According to the invention, the combination free energy of the protein and ligand composite structure predicted by the progressive neural network is compared with the combination free energy obtained by the calculation of the traditional software AutoDock Vina, and the combination free energy of the protein and ligand composite structure predicted by the progressive neural network is found to have better correlation with the combination free energy obtained by experiments. The method can realize the calculation of the binding free energy of the high-flux protein-ligand composite structure, thereby improving the calculation efficiency and accuracy.

It is well known that the accurate prediction of protein interactions with ligand molecules is related to the success or failure of drug screening. In the embodiment of the invention, the structures of the protein molecules and the ligand molecules are converted into vectors which are easy to read by a computer, and the structures of the ligand molecules and the protein binding pockets and the electrostatic energy of the ligand molecules and the protein are fully considered in the process of encoding the protein and the ligand molecules, so that the structural chemical information of the protein and the ligand is effectively reserved. The invention expands the progressive neural network method in the deep learning field from the image recognition field to the drug design field, and expands the application range of the progressive neural network. In the training of progressive neural networks, hyper-parameters useful for protein-ligand binding free energy calculation are obtained by loss function optimization. The method for predicting the binding free energy of the protein and the ligand based on the progressive neural network improves the correlation between the predicted binding free energy and the experimental free energy, and obtains more credible binding free energy. The invention not only expands the application range of the progressive neural network method, but also proves that the calculation of the interaction of the protein and the ligand molecule in the prediction of the progressive neural network is possible under the existing condition, and is hopeful to become a more effective screening method for targeted drug screening.

Claims

1. A method for predicting the free energy of protein and ligand binding based on a progressive neural network, which is characterized in that: the method comprises the following steps:

2. The method for predicting the free energy of protein binding to a ligand based on a progressive neural network according to claim 1, wherein: in performing step 3, the pdb file includes data for the protein-ligand complex structure.

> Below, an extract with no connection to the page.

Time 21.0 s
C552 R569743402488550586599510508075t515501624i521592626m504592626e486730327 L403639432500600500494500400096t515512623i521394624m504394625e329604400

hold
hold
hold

3. The method for predicting the free energy of protein binding to a ligand based on a progressive neural network according to claim 1, wherein: when step 11 is executed, a grid method is adopted to determine the range of the hyper-parameters of the progressive neural network.

4. The method for predicting the free energy of protein binding to a ligand based on a progressive neural network according to claim 1, wherein: and (3) when the step 9 is executed, training the neural network by utilizing grid search optimization learning rate, iteration times, batch size and implicit layer data parameters of the activation function.

5. The method for predicting the free energy of protein binding to a ligand based on a progressive neural network according to claim 1, wherein: in performing step 12, the binding free energy is converted to a binding constant by the Arrhenius equation:

wherein logKa is the binding constantΔG is the binding free energy, k _B Is the boltzmann constant, and T is the absolute temperature.